第11話 玲香とサボり
「それでどこ行くんですか?」
「俺が何も考えてないと思うか?」
「思いますね」
「その通りだ。許してくれ」
玲香と学校をサボる事にしたものの、何をするかやどこに行くかは全く決めてなかった。
「どこ行きたいとかあるか?」
「うーん特にありませんね」
「だよな」
特にしたい事もないし、行きたいところもない。ただ、サボることだけ先走った哀れな子羊である。
「なら、大河君の家に行きましょうか」
母も父も仕事なので、誰もいない家に彼女を連れ込む俺は最低である。親不孝とはこの事だろう。
「大河君の家、初めてです」
「そういやそうだな」
冴との事で色々ごちゃごちゃになっていたが、玲香を俺の家に招き入れたり呼んだりすることはなかった。家に呼ぶことを親に言うと、何かと言われてウザいってのもあるし、冴の事もあったからな。
「俺の部屋、二階だから」
「じゃあお邪魔します」
やはり女の子を呼ぶのは恥ずかしいし、二人きりということで凄く緊張してしまう。
「うわっ、凄いですね」
「まぁ、オタクだからな。ほとんどオタク関係に使ってるよ。あっ、玲香とデートするときもあるな」
「だから金欠なんですね。無理しないでもいいのに」
「ダサすぎるだろ、それ」
「そんな良く見せなくていいんですよ。大河君は、考えすぎです」
その笑顔にドキッとしてしまう。思わず、玲香を選ぼうとする。しかし、今度は冴が邪魔をする。これじゃいたちごっこだ。
「玲香はさ、どう思う?」
「? どう思うとは?」
「俺についてなんか言いたいこととか不満とかある? あと俺の事、好きか?」
「そうですね……私は大河君の色んな事を独占したいです、知りたいです、分かり合いたいです。大好きですよ、大河君」
玲香はいつも俺に対して大好きと言ってくれる。独占、と言うと愛が重いのかもしれないが、まぁとても愛してくれている。俺は、そんな子をないがしろにしてたのかと思うと罪悪感が襲ってくる。
「それは冴とかと絡むな、ってことか?」
「できれば、ですかね。友達なのでしょうがない部分もあると思いますが」
「俺と色んな事、したいのか。その……」
「もちろんですよ。大河君の全てを知りたいです」
「俺、そんな知識ないんだよなぁ」
「私もないですけどね、ふふ」
あれ、君二次元から出てきた? と思うぐらいに玲香は俺の事を受け入れてくれる。冴とはまた違った距離感だ。まぁ冴も玲香も独占欲強いんだけどね。俺、刺されないかな?
「大河君、私我慢できないです。大河君、好き……」
「玲香、ごめんな。俺……」
俺は、玲香の気持ちが受け止められずについにカミングアウトする――
「正直、冴と玲香で揺れてる」
「えっ、それって」
「ごめん。俺、冴がずっと好きだったんだ。だけど、玲香に告白されて付き合う事になって。それで玲香も好きになってきて、悩んでるんだ」
「そう、なんですか」
「俺はクソ野郎だ。だから俺を殴ってもいいし、罵ってもいい。離れるなら離れてもいい」
ああ、俺はなんて言われるんだろうな。最悪、殴られても、拡散されても、軽蔑されても……文句は言えない。

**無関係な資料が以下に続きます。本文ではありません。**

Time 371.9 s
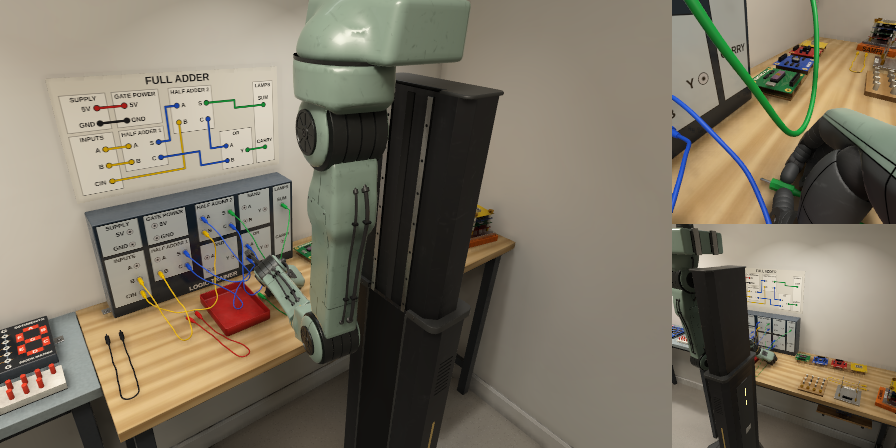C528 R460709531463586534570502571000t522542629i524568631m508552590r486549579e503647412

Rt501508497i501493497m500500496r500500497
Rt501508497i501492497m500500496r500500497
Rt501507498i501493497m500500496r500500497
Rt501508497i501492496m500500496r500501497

「でも今は私の事も好き、というか気になってくれているんですよね?」
「ま、まぁそうだな」
「なら、私が全て塗り替えてあげます」
「んっ!」
玲香は俺の唇をまた奪ってきた。あっ、やべぇ。堕ちそう。
するとインターフォンが鳴った。俺たちは、いったん中断してモニターを確認する。見てみると、そこには冴がいた。
玲香は、
「いいですね。望むところです」
と不敵な笑みを浮かべながらこう言った。臨戦態勢だ。